Song by Mina

from the album Mina
- Released: 1964
- Length: 3:04
- Label: Ri-Fi
- Songwriter(s): Giorgio Calabrese, Carlo Alberto Rossi

Audio
- "E se domani" on YouTube

= E se domani =

"E se domani" ('And if tomorrow') is a 1964 Italian song composed by Carlo Alberto Rossi (music) and Giorgio Calabrese (lyrics). It premiered at the 14th edition of the Sanremo Music Festival with a double performance by Fausto Cigliano and Gene Pitney, and was brought to success by Mina.

== Overview ==
The song was entered into the main competition Sanremo Music Festival 1964. Before being assigned to Fausto Cigliano and Gene Pitney, Mia Martini was considered as a possible performer. Suffering from "pompous and banal arrangements", the song was eliminated from the competition, in what music critic Dario Salvatori described as "one of the most striking artistic blunders in the history of the festival".

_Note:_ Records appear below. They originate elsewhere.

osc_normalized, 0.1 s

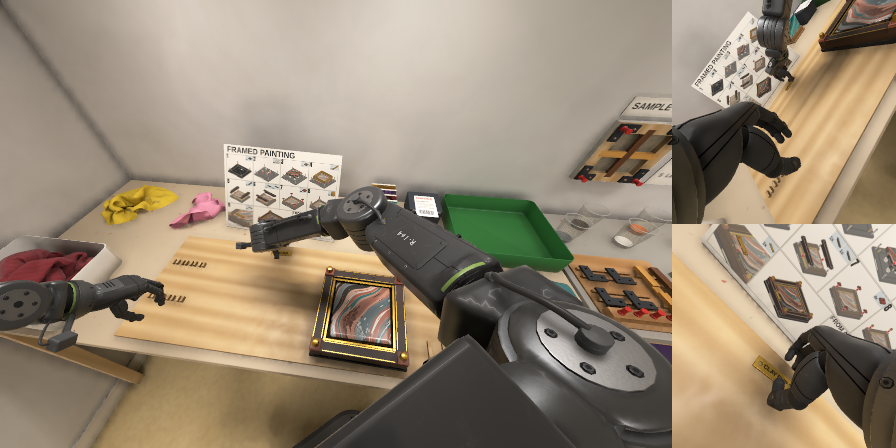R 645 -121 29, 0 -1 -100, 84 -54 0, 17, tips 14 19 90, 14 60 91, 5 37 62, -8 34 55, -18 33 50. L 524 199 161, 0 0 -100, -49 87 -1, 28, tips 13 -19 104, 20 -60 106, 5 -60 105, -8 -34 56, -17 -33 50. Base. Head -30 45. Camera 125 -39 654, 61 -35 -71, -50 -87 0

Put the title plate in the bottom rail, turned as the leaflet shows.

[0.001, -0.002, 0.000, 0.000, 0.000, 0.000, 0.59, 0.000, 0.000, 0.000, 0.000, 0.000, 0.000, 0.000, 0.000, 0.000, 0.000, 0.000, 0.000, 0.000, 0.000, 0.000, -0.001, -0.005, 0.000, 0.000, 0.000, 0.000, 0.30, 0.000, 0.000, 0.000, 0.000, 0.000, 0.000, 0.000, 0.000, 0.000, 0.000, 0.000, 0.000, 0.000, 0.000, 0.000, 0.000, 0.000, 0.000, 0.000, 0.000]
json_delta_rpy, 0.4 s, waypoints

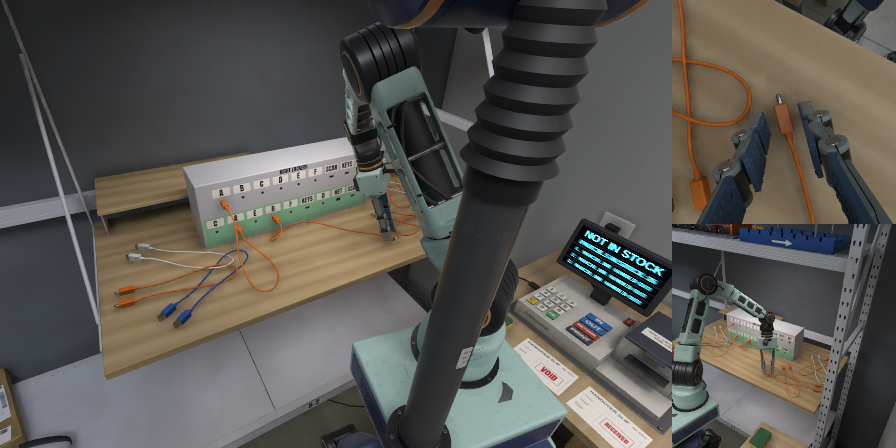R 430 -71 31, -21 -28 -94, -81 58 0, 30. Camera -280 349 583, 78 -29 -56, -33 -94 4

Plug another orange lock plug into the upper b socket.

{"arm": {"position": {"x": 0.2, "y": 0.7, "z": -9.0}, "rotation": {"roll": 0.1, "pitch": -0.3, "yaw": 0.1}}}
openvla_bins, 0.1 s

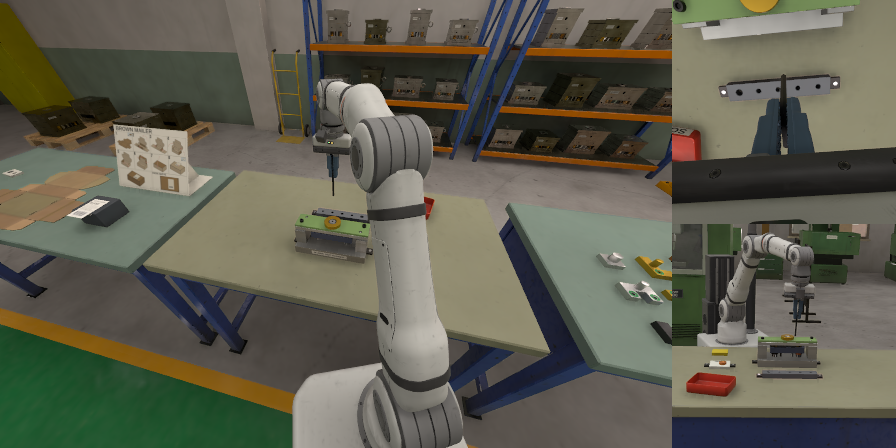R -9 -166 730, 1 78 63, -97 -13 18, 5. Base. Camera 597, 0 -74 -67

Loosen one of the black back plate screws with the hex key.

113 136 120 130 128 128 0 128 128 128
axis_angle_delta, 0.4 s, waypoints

A few months later, Carlo Alberto Rossi convinced Mina, who needed a song to wrap up her album, to record it. Mina's version eventually became a classic, with the song later recorded in more than a hundred cover versions. Mina also recorded the song in Spanish as "Y si mañana". Artists who covered the song include Dalida, Julio Iglesias, Amii Stewart, Giuseppe Di Stefano, Natalino Otto, Morgana King, Nilla Pizzi, Fausto Papetti, Lara Saint Paul, and Marisa Terzi.